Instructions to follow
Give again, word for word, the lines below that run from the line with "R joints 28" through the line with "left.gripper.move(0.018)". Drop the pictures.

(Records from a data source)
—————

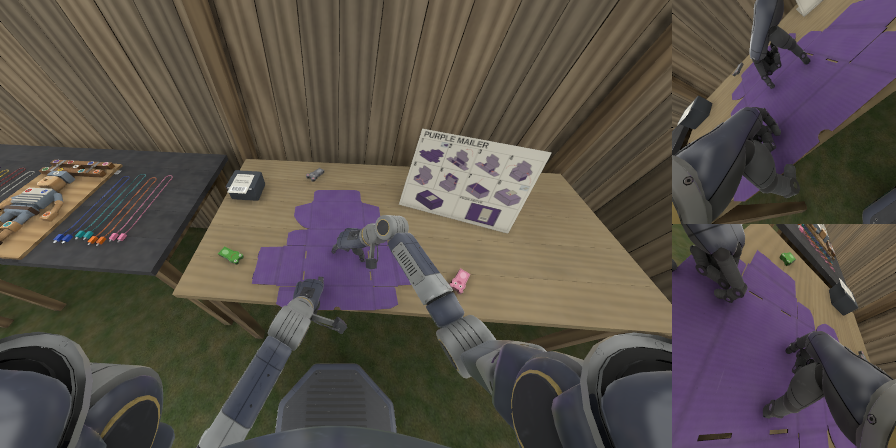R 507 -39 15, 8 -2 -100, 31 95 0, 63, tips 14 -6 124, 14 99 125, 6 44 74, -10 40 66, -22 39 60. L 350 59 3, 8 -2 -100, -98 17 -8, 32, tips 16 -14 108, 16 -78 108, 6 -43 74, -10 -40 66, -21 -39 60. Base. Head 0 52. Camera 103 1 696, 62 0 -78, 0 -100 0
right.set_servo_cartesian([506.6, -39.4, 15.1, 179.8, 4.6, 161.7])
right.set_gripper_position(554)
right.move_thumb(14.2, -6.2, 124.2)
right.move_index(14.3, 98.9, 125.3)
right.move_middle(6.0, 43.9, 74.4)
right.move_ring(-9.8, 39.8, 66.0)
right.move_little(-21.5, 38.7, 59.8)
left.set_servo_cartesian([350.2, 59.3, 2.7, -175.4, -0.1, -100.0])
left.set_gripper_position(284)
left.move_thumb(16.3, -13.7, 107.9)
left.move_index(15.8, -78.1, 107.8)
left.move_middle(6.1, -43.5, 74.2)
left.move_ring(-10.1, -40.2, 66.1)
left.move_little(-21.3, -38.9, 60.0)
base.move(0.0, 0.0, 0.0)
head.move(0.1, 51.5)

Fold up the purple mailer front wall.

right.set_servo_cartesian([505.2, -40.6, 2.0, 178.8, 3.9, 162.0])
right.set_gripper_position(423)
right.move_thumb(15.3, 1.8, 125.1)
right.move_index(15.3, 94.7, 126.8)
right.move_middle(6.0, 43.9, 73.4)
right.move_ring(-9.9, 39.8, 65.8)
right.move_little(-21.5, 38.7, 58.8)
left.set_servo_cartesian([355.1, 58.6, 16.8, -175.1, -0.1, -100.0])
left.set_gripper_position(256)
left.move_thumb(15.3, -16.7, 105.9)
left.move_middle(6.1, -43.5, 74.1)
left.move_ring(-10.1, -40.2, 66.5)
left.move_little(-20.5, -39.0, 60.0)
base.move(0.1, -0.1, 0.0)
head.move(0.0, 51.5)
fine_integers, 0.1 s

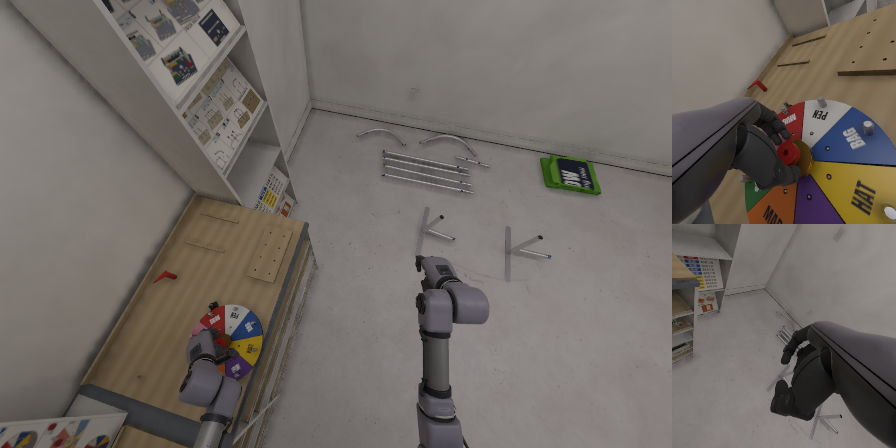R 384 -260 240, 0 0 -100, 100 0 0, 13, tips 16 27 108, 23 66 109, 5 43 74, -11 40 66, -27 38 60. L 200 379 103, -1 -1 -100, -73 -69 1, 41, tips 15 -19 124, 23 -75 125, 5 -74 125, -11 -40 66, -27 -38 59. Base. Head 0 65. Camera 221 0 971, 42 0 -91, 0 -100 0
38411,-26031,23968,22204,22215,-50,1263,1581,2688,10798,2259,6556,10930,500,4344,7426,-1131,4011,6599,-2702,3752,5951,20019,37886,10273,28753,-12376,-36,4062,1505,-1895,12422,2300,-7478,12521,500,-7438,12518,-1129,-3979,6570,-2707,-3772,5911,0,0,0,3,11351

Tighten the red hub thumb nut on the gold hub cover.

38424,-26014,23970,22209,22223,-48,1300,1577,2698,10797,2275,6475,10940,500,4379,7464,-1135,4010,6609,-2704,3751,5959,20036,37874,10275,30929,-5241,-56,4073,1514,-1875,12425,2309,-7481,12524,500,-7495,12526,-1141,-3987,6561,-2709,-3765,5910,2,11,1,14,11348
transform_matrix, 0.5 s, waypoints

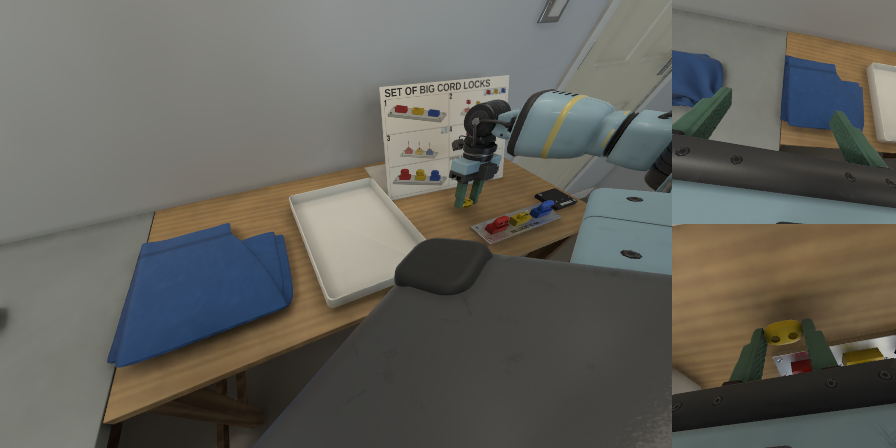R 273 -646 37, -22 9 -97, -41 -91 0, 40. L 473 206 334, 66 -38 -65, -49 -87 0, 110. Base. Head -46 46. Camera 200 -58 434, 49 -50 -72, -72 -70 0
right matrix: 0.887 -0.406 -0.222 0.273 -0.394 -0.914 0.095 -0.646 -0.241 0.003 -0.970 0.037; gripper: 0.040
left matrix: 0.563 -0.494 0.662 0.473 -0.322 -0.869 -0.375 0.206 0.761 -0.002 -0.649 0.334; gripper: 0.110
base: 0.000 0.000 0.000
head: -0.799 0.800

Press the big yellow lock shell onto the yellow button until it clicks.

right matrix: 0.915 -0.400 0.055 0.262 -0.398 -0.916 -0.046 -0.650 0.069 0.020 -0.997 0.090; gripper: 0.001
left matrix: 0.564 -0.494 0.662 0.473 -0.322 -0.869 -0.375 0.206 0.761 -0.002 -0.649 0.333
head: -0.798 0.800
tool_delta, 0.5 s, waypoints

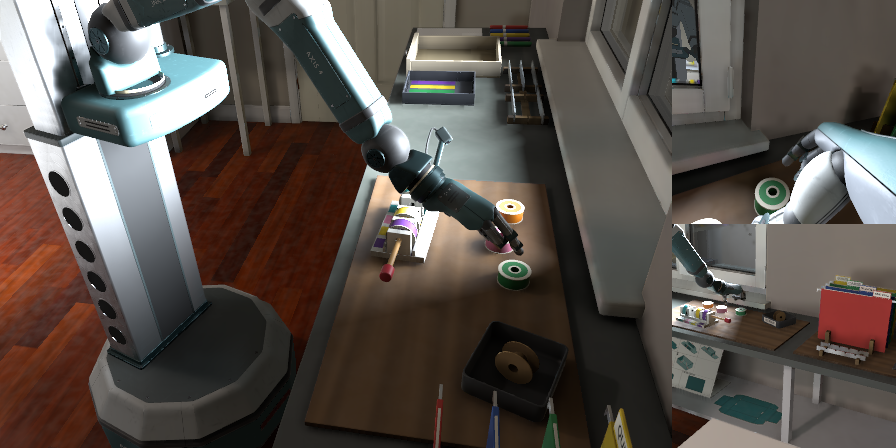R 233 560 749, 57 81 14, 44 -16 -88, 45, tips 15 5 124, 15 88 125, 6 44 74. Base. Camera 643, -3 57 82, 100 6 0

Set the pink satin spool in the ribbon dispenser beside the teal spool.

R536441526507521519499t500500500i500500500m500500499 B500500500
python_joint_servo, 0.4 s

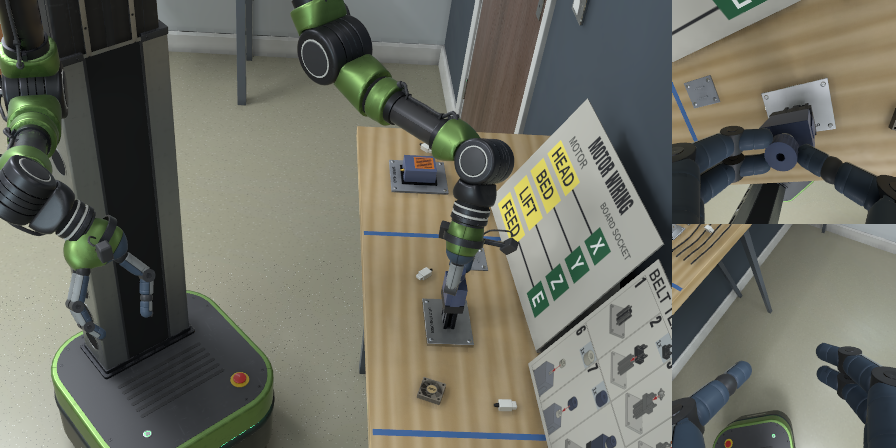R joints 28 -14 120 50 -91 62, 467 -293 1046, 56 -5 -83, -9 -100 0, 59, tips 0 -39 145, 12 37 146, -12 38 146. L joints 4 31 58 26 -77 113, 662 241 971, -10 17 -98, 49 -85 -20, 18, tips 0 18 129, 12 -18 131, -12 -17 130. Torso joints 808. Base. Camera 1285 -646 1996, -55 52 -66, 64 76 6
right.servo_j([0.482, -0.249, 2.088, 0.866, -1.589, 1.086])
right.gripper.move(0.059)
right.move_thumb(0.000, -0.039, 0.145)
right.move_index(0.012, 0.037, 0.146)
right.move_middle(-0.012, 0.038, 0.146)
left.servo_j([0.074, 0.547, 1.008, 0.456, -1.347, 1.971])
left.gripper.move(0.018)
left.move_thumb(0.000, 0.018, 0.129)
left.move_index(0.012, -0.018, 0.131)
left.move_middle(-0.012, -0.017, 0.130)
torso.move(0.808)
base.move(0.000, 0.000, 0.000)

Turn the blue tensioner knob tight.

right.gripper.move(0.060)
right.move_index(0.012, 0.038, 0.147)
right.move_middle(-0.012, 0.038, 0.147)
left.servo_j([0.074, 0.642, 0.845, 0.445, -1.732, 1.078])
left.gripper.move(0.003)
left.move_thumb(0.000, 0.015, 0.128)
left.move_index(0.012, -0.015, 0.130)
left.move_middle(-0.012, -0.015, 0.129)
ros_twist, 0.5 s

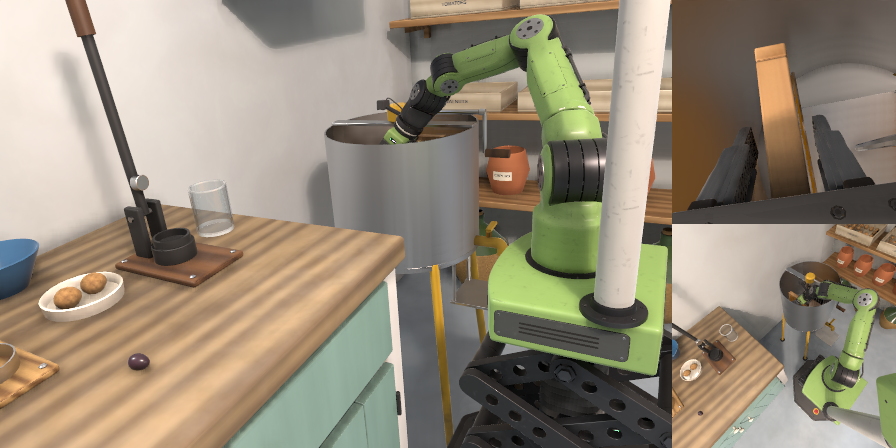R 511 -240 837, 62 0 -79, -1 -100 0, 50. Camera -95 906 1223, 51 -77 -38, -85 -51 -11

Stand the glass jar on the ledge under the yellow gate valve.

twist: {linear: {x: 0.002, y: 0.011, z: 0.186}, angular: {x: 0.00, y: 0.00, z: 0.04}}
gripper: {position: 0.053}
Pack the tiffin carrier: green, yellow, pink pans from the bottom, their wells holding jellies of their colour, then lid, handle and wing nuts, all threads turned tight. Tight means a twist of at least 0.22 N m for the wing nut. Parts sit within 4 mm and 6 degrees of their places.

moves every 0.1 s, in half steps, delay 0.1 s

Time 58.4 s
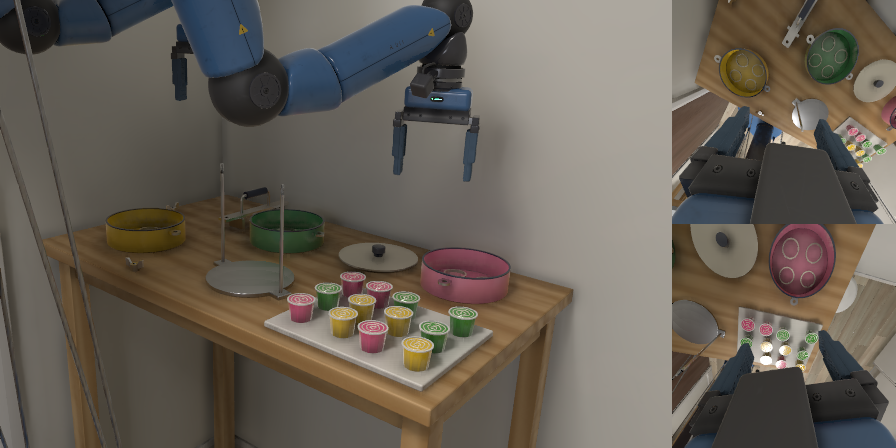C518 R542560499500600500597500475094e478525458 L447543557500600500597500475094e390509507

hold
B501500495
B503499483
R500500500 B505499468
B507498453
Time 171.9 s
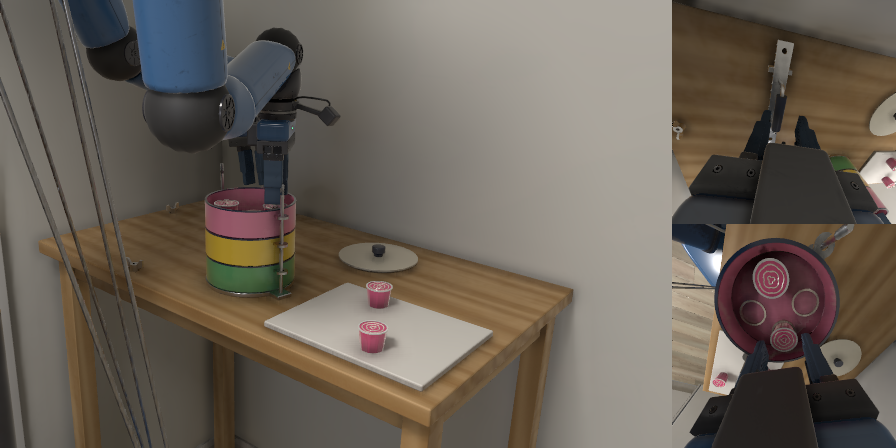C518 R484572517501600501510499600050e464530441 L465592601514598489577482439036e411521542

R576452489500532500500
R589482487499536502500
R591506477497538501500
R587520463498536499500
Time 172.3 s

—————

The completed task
R joints 28 -14 120 50 -91 62, 467 -293 1046, 56 -5 -83, -9 -100 0, 59, tips 0 -39 145, 12 37 146, -12 38 146. L joints 4 31 58 26 -77 113, 662 241 971, -10 17 -98, 49 -85 -20, 18, tips 0 18 129, 12 -18 131, -12 -17 130. Torso joints 808. Base. Camera 1285 -646 1996, -55 52 -66, 64 76 6
right.servo_j([0.482, -0.249, 2.088, 0.866, -1.589, 1.086])
right.gripper.move(0.059)
right.move_thumb(0.000, -0.039, 0.145)
right.move_index(0.012, 0.037, 0.146)
right.move_middle(-0.012, 0.038, 0.146)
left.servo_j([0.074, 0.547, 1.008, 0.456, -1.347, 1.971])
left.gripper.move(0.018)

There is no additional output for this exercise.